Inflammation is believed to play an important role in the development of AMD [59,60]. Therefore, we investigated the effect of our nutritional supplement on inflammasome-related proteins. The NLRP3 protein may be involved in CNV development because it is expressed in response to tissue injury, directly protecting the eye against AMD [62]. However, NLRP3 expression has been associated with both geographic atrophy and neovascular AMD because it was detected in drusen and near the BM [63]. Additionally, laser-induced CNV lesions were recently observed to be bigger in NLRP3−/− mice than in wild type animals [63]. Taken together, these studies suggest that the NLRP3 inflammasome has distinct roles in both wet and advanced dry AMD and that it may influence which form of the disease develops. In our study, a decrease in CNV leakage (as observed on FA) occurred without a corresponding decrease in NLRP3 expression. Therefore, this pathway may be more related to CNV in AMD subtypes with a low degree of chronic RPE inflammation [62,63]. Therefore, our model of CNV represents acute laser rupture of the BM, a condition that is likely less influenced by inflammatory processes than AMD in humans.

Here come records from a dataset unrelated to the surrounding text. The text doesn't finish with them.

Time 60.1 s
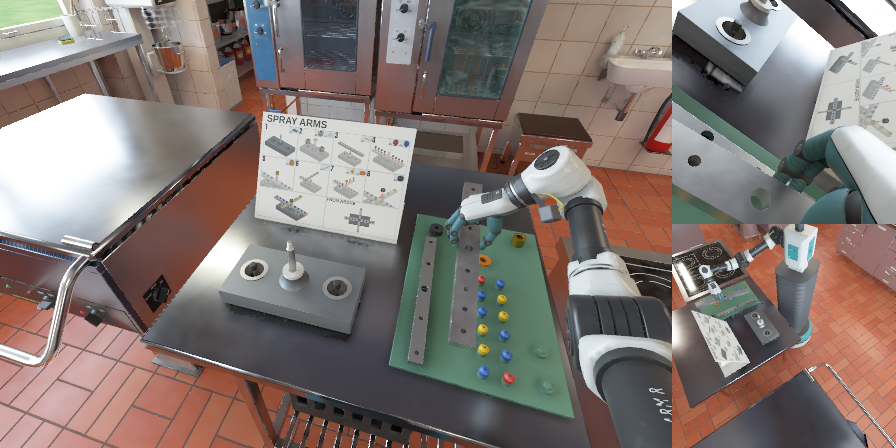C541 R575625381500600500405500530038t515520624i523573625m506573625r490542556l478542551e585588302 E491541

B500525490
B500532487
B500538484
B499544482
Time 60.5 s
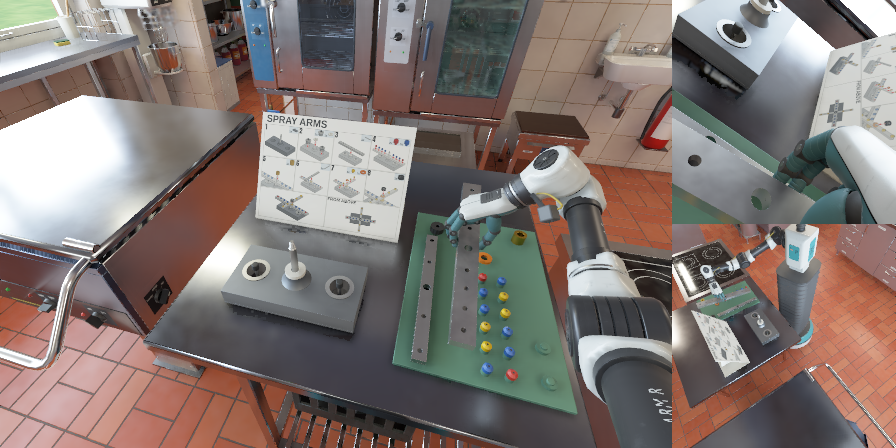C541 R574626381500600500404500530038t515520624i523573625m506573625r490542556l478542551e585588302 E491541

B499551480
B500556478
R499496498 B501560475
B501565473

Our study had several limitations. Given the differences between human and mouse retinas, our results cannot be easily transferred to the clinical situation. Rodents with CNV may have higher reactions to substances than humans with CNV. Neovascular AMD and experimental CNV may be related, but we cannot say how strong this relationship is. The early physiological development of CNV lesions in our mouse model may have been reduced or slowed as a result of natural, intrinsic, antiangiogenic growth factor release. It should also be noted that we induced CNV by producing iatrogenic lesions with a laser in young, healthy mice with a healthy RPE. Our study was also limited by the number of study groups and time points chosen. Examining ω-3 fatty acids and resveratrol separately would have been helpful, as would have examining interim time points before 28 days. However, because we did observe statistically significant differences at 28 days, it is logical to assume that similar differences would have been present between 14 and 21 days, when pathological angiogenesis may have been even more active. If we had not found these differences at 28 days, it would have made sense to examine earlier time points to see if the relevant time interval had been missed.

5. Conclusions

In summary, administration of a nutritional supplement, either alone or in combination with an anti-VEGF antibody, appeared to decrease early CNV progression in mice. Reductions in CNV lesion size and fluorescein leakage were associated with VEGF and MMP-9 level reductions. These findings indicate that VEGF affects CNV by a similar mechanism as several micronutrients (e.g., resveratrol and ω-3 fatty acids) that have beneficial effects on CNV. Additionally, the nutritional supplement, alone or in combination with anti-VEGF therapy, may help mitigate CNV development in mice with laser-induced lesions. Therefore, these nutrients may be useful in preventing retinal disease related to VEGF overexpression and CNV. Our results support the need for further longitudinal research in humans to validate the efficacy of nutritional supplements in patients at risk for developing wet AMD.